Антек задрожал в тревоге, но не дал этого заметить. Он выпустил в воздух большой клуб дыма и равнодушно сказал:

— Мою жизнь охраняет закон. Он меня оправдал. А кто меня захочет убить и будет к смерти принуждать, тот по закону будет осужден как преступник.

— Ты прав. Но знай, что, кроме закона, есть на свете нечто такое, как справедливость. Закон и справедливость часто ходят парой, но не всегда. Закон охраняет твою жизнь, справедливость, однако, приговорила тебя к смерти. Человеку дана вольная воля. Сам осуди себя по своим делам, сам выбери между законом и справедливостью, между жизнью и смертью. Закон в книжках, а справедливость повесила конопляную веревку на ветке. Веревка и петля ждут тебя.

— Я пожалуюсь сержанту Корейво. Поеду с жалобой к капитану Шледзику и скажу, что вы, доктор, принуждаете меня покончить с собой.

— Езжай. Жалуйся, — улыбнулся доктор. — Закон охраняет не только тебя, но и меня. Как ты докажешь, что я принуждал тебя покончить с собой? Ведь мы разговариваем без свидетелей, так же, как ты без свидетелей убивал девушек. Впрочем, может быть, я это все говорю не тебе, а только сам с собой разговариваю вслух, а ты подслушиваешь мои разговоры? Из могил убитых тобой девушек слышен крик, поднимаются из них девичьи руки и тянутся к тебе.
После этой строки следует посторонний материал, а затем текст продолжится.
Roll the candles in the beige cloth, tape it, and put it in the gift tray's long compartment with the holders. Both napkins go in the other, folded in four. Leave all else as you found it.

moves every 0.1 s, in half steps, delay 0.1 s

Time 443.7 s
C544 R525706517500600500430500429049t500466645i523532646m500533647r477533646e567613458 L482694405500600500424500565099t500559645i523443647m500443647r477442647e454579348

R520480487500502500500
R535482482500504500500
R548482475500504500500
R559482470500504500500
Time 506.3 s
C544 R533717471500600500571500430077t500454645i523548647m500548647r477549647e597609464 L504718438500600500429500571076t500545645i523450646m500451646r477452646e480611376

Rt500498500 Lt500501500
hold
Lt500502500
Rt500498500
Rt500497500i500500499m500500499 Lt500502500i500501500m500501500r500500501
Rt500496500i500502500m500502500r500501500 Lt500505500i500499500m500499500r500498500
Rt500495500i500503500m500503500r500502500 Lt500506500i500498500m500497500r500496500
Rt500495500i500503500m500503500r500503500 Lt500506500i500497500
— Это не правда! У них песок во рту.

— Не слышишь? — В первый раз доктор повернул лицо к Антеку и посмотрел на него с удивлением, как на какое?нибудь противное насекомое.

— Я сказал, что они мертвы. Они гниют. Не могут кричать, — сердито ответил Пасемко.
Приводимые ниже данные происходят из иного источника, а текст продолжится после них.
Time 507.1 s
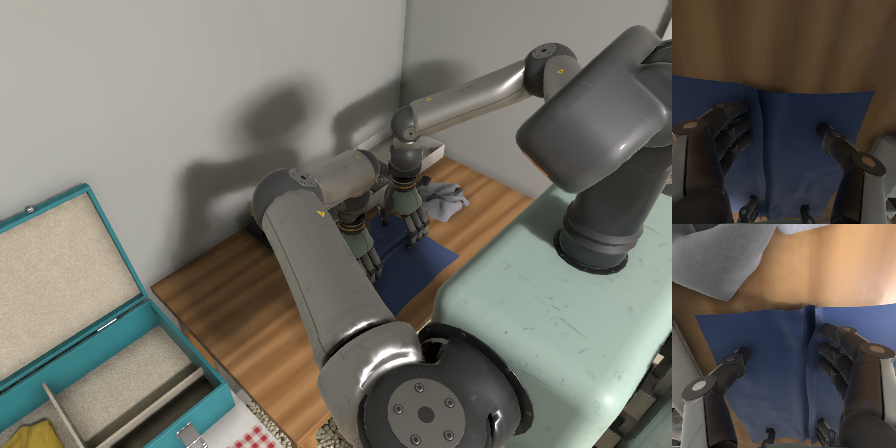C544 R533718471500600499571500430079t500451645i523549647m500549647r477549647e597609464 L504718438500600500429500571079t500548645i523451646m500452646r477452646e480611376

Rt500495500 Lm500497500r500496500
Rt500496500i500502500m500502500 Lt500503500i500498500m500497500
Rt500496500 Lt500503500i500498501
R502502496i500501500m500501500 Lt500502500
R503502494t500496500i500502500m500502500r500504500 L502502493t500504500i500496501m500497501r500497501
— Скажи мне, чем ты заткнул уши, чем ты себя успокаиваешь и заглушаешь совесть? Ты знаешь большой секрет, потому что немногим людям это удается. Отто Шульц больше тридцати лет слышал зов человека, которого он убил в лесу из-за куска хлеба. Мне тоже не дают покоя столько голосов и столько событий. У меня до сих пор стоит в ушах крик человека, которому я выстрелил в лицо из старой манлихеровки. Даже такой простой человек, как кузнец Малявка, до такой степени оглох от стонов и призывов убитых, что перестал слышать и говорить. А ты в самом деле никого не слышишь? Пока каждый из нас жив, благодаря нам живут умершие, которым мы сделали добро или причинили зло. Говоришь, что во рту у девушек песок, а тела их гниют, и не могут они рук протягивать из своих могил. А знаешь ли ты, что голоса умерших мы слышим даже через целые тысячелетия и эти призывы сквозь века мы называем историей? Благодаря истории оживают умершие, входят в наши жилища, садятся с нами за стол, беседуют, поучают, жалуются, и мы судим их. А ты думаешь, что они нас не судят, когда мы сравниваем наши и их поступки и чувствуем вину перед ними, в измене, малодушии или обыкновенном преступлении? Скажи мне, какой воск ты применяешь, чтобы затыкать свои уши, какое масло вылил на свою совесть, чтобы ее успокоить. Открой мне, Христом Богом, человече, эту тайну! И тогда я, может быть, как ты, научусь топтать справедливость и не буду слышать голоса убитых.